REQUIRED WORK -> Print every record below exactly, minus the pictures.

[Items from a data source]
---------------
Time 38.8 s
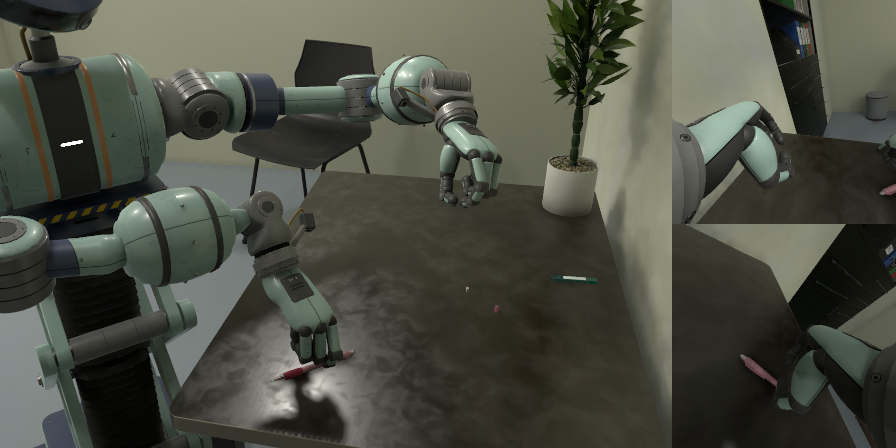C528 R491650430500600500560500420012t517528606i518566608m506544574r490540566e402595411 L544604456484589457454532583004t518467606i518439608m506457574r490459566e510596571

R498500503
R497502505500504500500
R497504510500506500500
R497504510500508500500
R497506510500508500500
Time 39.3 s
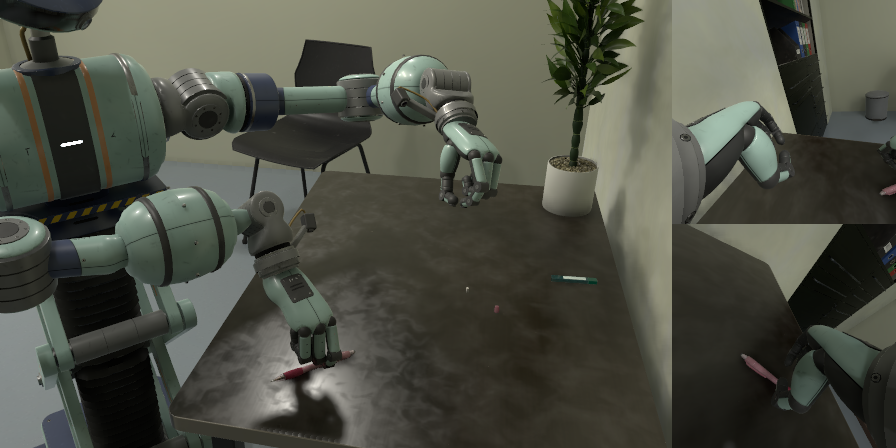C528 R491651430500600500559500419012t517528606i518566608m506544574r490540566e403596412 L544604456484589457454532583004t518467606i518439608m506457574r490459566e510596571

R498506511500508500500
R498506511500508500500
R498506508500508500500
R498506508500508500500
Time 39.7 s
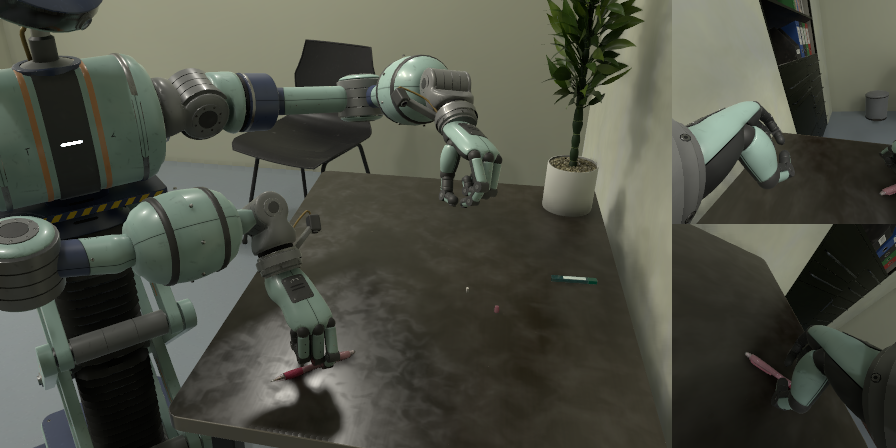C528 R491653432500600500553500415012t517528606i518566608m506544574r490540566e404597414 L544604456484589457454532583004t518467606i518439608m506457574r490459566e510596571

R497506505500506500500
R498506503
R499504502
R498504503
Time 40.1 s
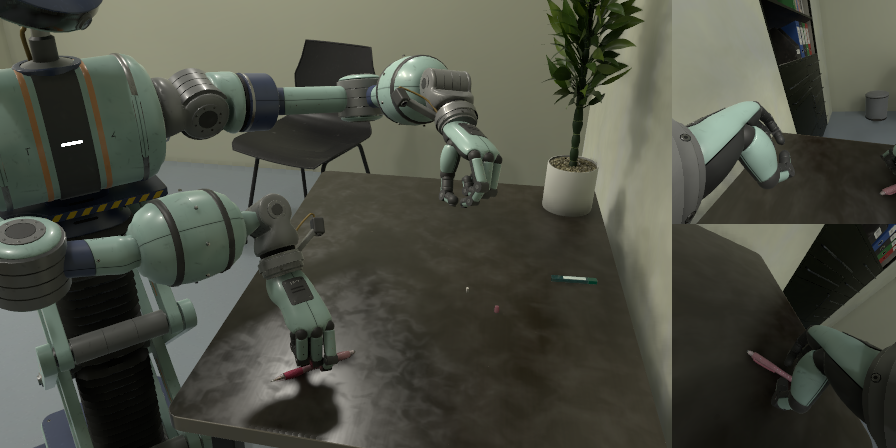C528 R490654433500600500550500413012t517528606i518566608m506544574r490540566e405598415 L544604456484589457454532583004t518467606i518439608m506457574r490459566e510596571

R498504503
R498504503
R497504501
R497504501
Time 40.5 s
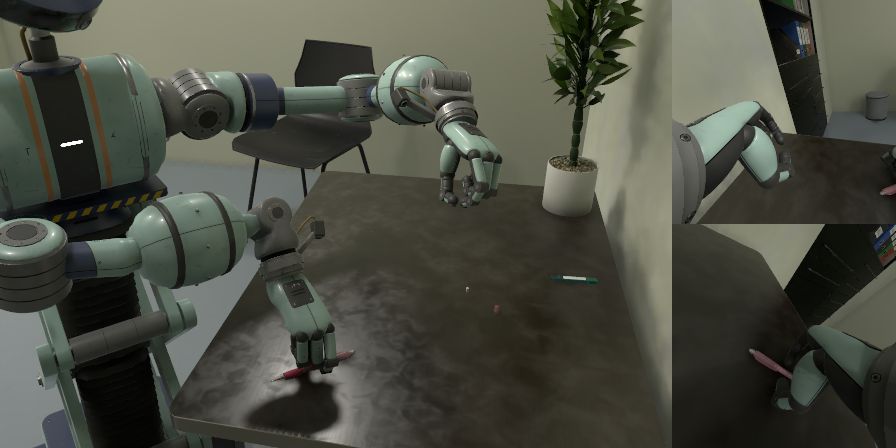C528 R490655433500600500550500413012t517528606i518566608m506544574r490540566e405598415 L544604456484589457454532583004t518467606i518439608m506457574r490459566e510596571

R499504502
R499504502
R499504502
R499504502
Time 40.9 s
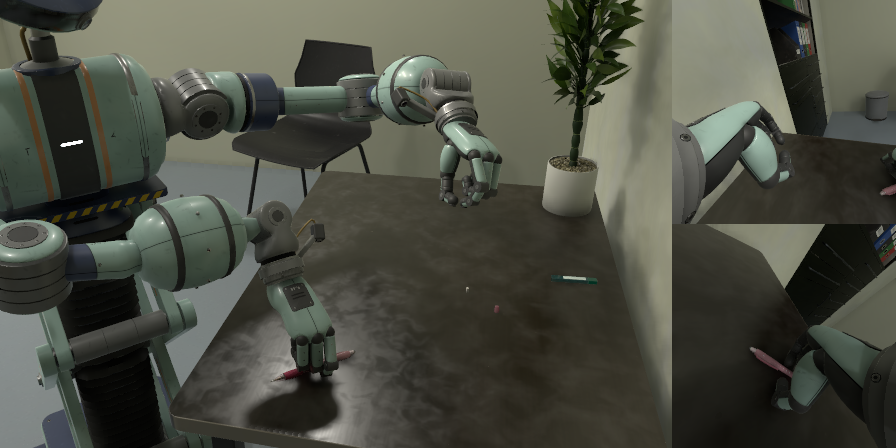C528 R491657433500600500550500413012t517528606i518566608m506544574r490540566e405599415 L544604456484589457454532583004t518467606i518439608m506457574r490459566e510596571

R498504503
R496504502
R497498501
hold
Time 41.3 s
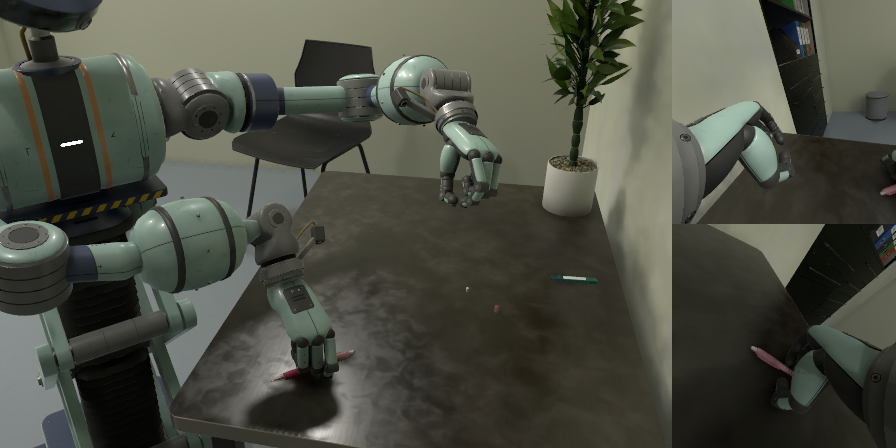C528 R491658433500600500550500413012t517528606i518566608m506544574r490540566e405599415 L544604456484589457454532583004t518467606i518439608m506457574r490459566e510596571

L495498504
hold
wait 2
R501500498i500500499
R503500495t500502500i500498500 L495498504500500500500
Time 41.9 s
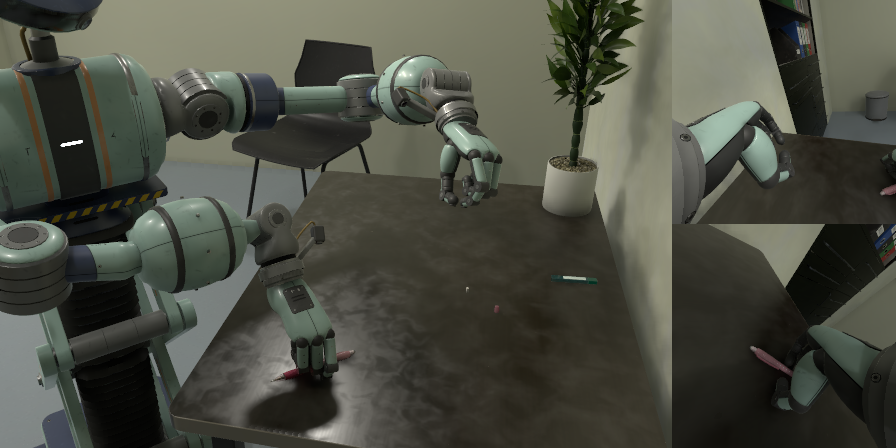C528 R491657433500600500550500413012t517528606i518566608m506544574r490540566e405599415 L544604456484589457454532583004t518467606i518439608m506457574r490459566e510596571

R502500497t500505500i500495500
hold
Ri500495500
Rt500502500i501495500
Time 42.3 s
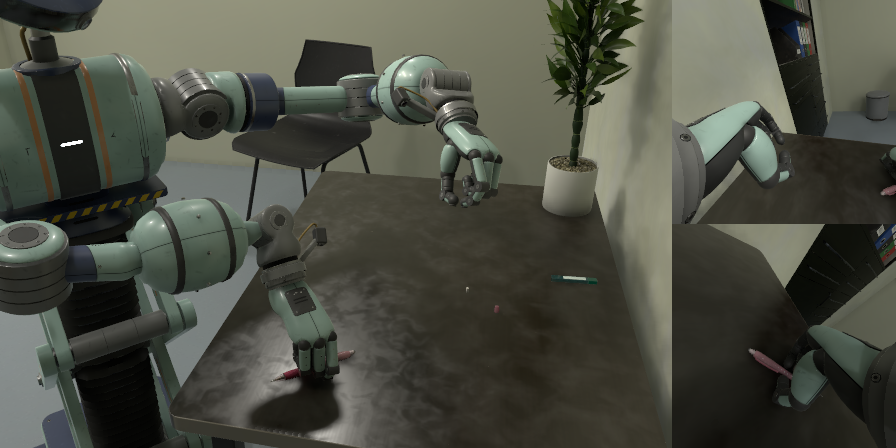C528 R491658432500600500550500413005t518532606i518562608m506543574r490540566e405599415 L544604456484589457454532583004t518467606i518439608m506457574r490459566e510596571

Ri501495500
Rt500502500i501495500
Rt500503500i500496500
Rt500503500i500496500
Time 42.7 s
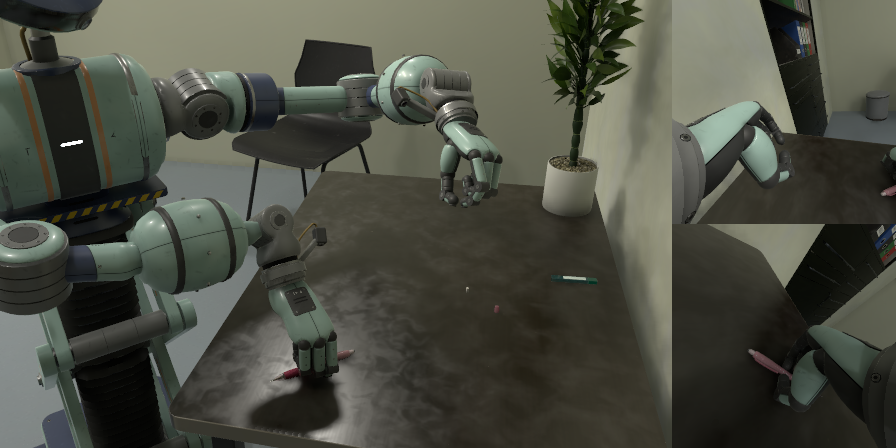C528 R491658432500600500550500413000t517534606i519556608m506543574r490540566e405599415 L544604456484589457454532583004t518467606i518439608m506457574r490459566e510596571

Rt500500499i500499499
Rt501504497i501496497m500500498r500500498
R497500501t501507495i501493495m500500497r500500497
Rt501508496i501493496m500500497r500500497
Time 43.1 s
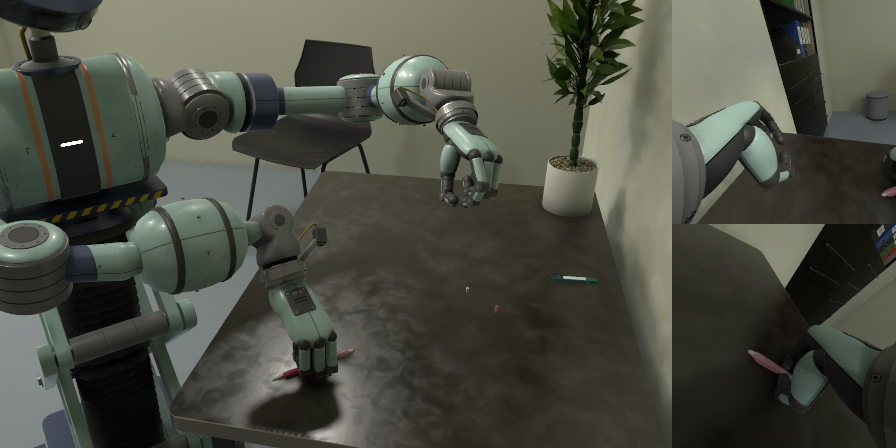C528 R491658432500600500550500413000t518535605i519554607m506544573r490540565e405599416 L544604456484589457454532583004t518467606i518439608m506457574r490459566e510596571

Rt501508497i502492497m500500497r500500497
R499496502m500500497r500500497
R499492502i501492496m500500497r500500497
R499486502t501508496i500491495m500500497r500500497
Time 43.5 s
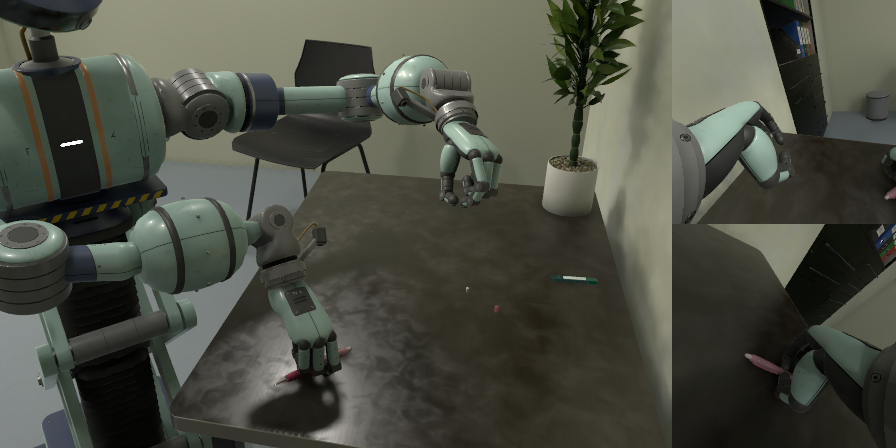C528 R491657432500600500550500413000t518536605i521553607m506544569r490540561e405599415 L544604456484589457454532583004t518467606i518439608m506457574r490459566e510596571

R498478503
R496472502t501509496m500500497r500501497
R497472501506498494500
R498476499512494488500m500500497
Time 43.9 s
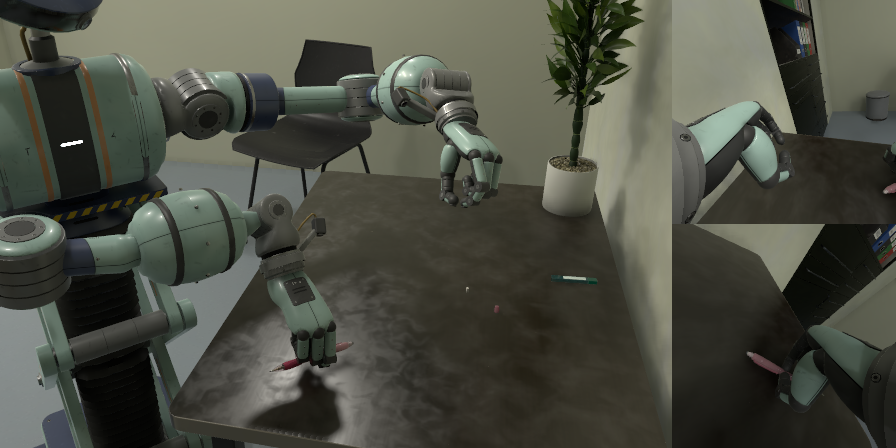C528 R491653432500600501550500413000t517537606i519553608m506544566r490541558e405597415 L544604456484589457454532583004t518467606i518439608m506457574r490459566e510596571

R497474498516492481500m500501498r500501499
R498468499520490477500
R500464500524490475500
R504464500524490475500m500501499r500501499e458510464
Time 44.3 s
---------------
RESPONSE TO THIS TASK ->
Time 38.8 s
C528 R491650430500600500560500420012t517528606i518566608m506544574r490540566e402595411 L544604456484589457454532583004t518467606i518439608m506457574r490459566e510596571

R498500503
R497502505500504500500
R497504510500506500500
R497504510500508500500
R497506510500508500500
Time 39.3 s
C528 R491651430500600500559500419012t517528606i518566608m506544574r490540566e403596412 L544604456484589457454532583004t518467606i518439608m506457574r490459566e510596571

R498506511500508500500
R498506511500508500500
R498506508500508500500
R498506508500508500500
Time 39.7 s
C528 R491653432500600500553500415012t517528606i518566608m506544574r490540566e404597414 L544604456484589457454532583004t518467606i518439608m506457574r490459566e510596571

R497506505500506500500
R498506503
R499504502
R498504503
Time 40.1 s
C528 R490654433500600500550500413012t517528606i518566608m506544574r490540566e405598415 L544604456484589457454532583004t518467606i518439608m506457574r490459566e510596571

R498504503
R498504503
R497504501
R497504501
Time 40.5 s
C528 R490655433500600500550500413012t517528606i518566608m506544574r490540566e405598415 L544604456484589457454532583004t518467606i518439608m506457574r490459566e510596571

R499504502
R499504502
R499504502
R499504502
Time 40.9 s
C528 R491657433500600500550500413012t517528606i518566608m506544574r490540566e405599415 L544604456484589457454532583004t518467606i518439608m506457574r490459566e510596571

R498504503
R496504502
R497498501
hold
Time 41.3 s
C528 R491658433500600500550500413012t517528606i518566608m506544574r490540566e405599415 L544604456484589457454532583004t518467606i518439608m506457574r490459566e510596571

L495498504
hold
wait 2
R501500498i500500499
R503500495t500502500i500498500 L495498504500500500500
Time 41.9 s
C528 R491657433500600500550500413012t517528606i518566608m506544574r490540566e405599415 L544604456484589457454532583004t518467606i518439608m506457574r490459566e510596571

R502500497t500505500i500495500
hold
Ri500495500
Rt500502500i501495500
Time 42.3 s
C528 R491658432500600500550500413005t518532606i518562608m506543574r490540566e405599415 L544604456484589457454532583004t518467606i518439608m506457574r490459566e510596571

Ri501495500
Rt500502500i501495500
Rt500503500i500496500
Rt500503500i500496500
Time 42.7 s
C528 R491658432500600500550500413000t517534606i519556608m506543574r490540566e405599415 L544604456484589457454532583004t518467606i518439608m506457574r490459566e510596571

Rt500500499i500499499
Rt501504497i501496497m500500498r500500498
R497500501t501507495i501493495m500500497r500500497
Rt501508496i501493496m500500497r500500497
Time 43.1 s
C528 R491658432500600500550500413000t518535605i519554607m506544573r490540565e405599416 L544604456484589457454532583004t518467606i518439608m506457574r490459566e510596571

Rt501508497i502492497m500500497r500500497
R499496502m500500497r500500497
R499492502i501492496m500500497r500500497
R499486502t501508496i500491495m500500497r500500497
Time 43.5 s
C528 R491657432500600500550500413000t518536605i521553607m506544569r490540561e405599415 L544604456484589457454532583004t518467606i518439608m506457574r490459566e510596571

R498478503
R496472502t501509496m500500497r500501497
R497472501506498494500
R498476499512494488500m500500497
Time 43.9 s
C528 R491653432500600501550500413000t517537606i519553608m506544566r490541558e405597415 L544604456484589457454532583004t518467606i518439608m506457574r490459566e510596571

R497474498516492481500m500501498r500501499
R498468499520490477500
R500464500524490475500
R504464500524490475500m500501499r500501499e458510464
Time 44.3 s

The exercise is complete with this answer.